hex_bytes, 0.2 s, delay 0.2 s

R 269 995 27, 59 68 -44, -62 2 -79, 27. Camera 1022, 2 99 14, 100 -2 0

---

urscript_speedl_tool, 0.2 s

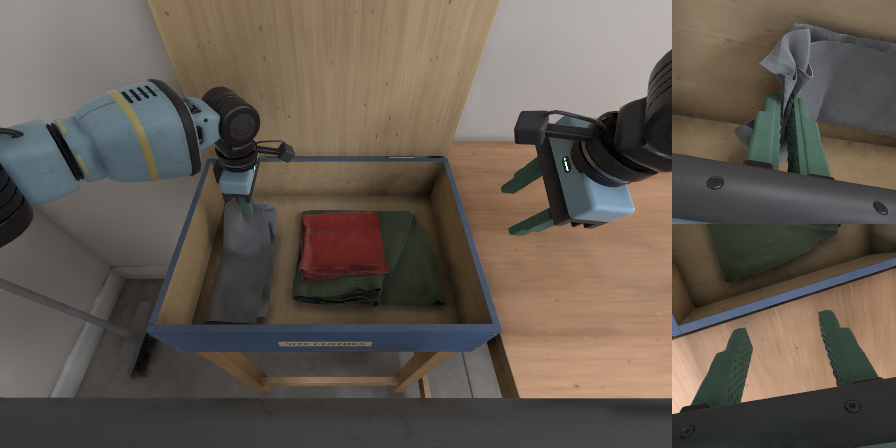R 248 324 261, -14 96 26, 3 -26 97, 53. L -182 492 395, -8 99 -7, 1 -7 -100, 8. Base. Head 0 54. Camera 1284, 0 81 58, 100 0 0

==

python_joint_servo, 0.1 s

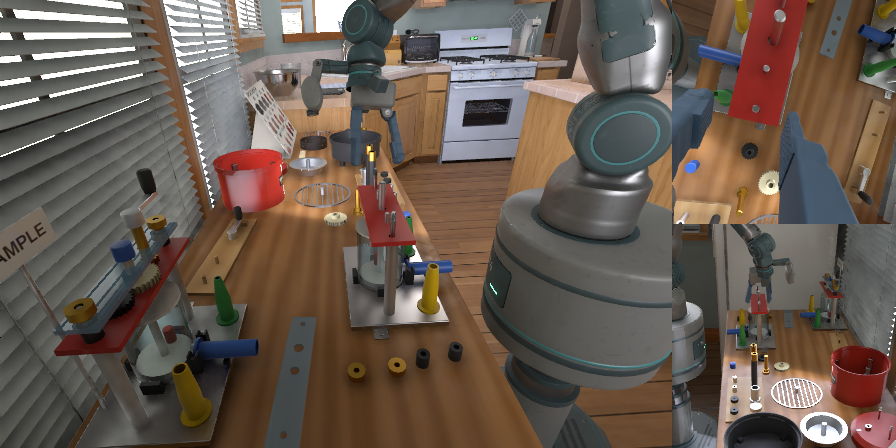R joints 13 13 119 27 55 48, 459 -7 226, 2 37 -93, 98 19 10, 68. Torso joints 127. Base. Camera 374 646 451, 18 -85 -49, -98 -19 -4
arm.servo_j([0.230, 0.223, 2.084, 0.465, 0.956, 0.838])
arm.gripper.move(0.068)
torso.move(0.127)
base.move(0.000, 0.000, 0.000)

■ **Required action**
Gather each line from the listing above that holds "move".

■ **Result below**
arm.gripper.move(0.068)
torso.move(0.127)
base.move(0.000, 0.000, 0.000)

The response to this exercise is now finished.